Analyzing Presentation Traffic

(... or how to use Digital Signal Processing on your log files ...)

One of the benefits of writing your own presentation software is that you can do web-friendly things like giving each and every page of your presentation it's own URI. That lets lots of cool stuff happen like allowing search engines to spider the content and allowing people to link directly to a slide in the deck. It also lets me monitor how people look at the slides by just looking at my traffic logs. Now the first easy metric is just how many people have looked at the slides, but I got curious and wanted to see how many people actually made it all the way through to the end of my presentation.

Here is a simple Python program to load up the server logs and count the number of hits on each page of the presentation; printing the results as a comma separated list.

import re

slide_regex = re.compile("GET /projects/cascon06/(\d+).html")
hits = [0] * 130

def analyze(filename):
    for line in file(filename, "r"):
        match = slide_regex.search(line)
        if match:
            index = int(match.groups()[0])
            if index > 0 and index < 130:
                hits[int(match.groups()[0])] += 1

    print ",".join([str(i) for i in hits[2:]])

analyze("20061018.log")

Note that the code doesn't report the first two values in hits. That's because there is no slide 0.html and 1.html has index.html as an alias. I got a copy of the logs around 11AM yesterday and the output of the program looks like this:

   217,206,201,211,200,195,185,187,185,180,178,175,175,179,
   181,178,176,178,177,175,172,176,175,167,163,162,166,166,
   164,163,160,157,154,150,148,144,142,141,139,138,137,143,
   146,141,138,137,134,140,141,140,140,133,133,127,125,137,
   135,121,120,121,122,121,121,120,120,120,123,124,123,120,
   123,125,122,120,120,123,122,122,125,126,125,124,125,123,
   120,121,121,119,124,128,124,121,121,120,125,126,118,118,
   117,111,112,108,100,103,102,99,99,97,97,100,103,106,99,97,
   96,96,97,98,98,96,96,96,94,95,95,97,104,96

If you look at the first and last numbers in the list, 217 and 96, you can see that approximately half of the people that started actually made it all the way to the end. I'm pretty impressed with that.

I expected the data to be perfectly montonic, always decreasing as you went further and further into the presentation, but that 104 as the second to last value points to something else going on.

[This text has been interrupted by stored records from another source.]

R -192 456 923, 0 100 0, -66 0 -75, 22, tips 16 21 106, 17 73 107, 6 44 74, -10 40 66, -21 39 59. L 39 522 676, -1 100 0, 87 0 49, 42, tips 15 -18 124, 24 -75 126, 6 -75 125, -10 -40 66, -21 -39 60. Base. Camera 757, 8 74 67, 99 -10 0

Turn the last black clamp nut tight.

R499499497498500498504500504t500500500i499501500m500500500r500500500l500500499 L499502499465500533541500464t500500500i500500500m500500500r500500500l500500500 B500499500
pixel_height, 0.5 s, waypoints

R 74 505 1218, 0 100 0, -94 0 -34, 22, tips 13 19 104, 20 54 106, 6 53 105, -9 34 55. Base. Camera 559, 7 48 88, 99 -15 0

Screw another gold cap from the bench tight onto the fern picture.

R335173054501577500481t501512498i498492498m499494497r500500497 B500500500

Let's graph the data. Luckily the data is perfectly formatted for the sparkline generator.

Instead of montonic there do appear to be some bumps, like the little jump around the second to the last slide. That slide contains the source code to the presentation, so I that slide may have gotten a second look, i.e. it was more 'interesting' and people came back to that slide.

Let's find all those bumps and see what other slides count as 'interesting'.

What I'd like to do is process that data so that the bumps become pronounced. One way to do that is to take every set of 3 adjacent points and calculate:

-a[n-1]/2 + a[n] - a[n+1]/2

Now you can look at that as the (negative) acceleration at each point, or you can view that as convolving the sample array with the filter (-1/2, 1, -1/2) and wander off into Digital Signal Processing territory, but either way you look at it the montonic behavior will tend to zero, and the bumps will not.

So if we update our program to do the above calculation it now looks like:

import re

slide_regex = re.compile("GET /projects/cascon06/(\d+).html")
hits = [0] * 130

def analyze(filename):
    for line in file(filename, "r"):
        match = slide_regex.search(line)
        if match:
            index = int(match.groups()[0])
            if index > 0 and index < 130:
                hits[int(match.groups()[0])] += 1

    #print ",".join([str(i) for i in hits[2:]])

    prefilt = zip(range(len(hits)), hits, hits[1:], hits[2:])

    filt = [(-a/2.0 + b - c/2.0, i+1) for (i, a, b, c) in prefilt]

    top = sorted(filt)
    top.reverse()

    print "Page Weight"
for (weight, index) in top[1:8]:
        print "%6d %6.1f" % (index, weight)

analyze("20061018.log")

You'll note that we skip the first page as that always turns out to be slide number two, which is just an artifact of index.html being an alias for 1.html. The output of our program looks like:

  Page Weight
     5   10.5
   128    7.5
    57    7.0
    58    6.0
   113    5.0
    97    4.5
    91    4.0

The 'interesting' pages include the jumbled words from Cambridge, the source code to the presentation the laws of simplicity, and the assertion that simple means the underlying technologies are close to the surface. If those pages really were the 'interesting' ones than I'd say my little analysis program, and the presentation in general, were a success.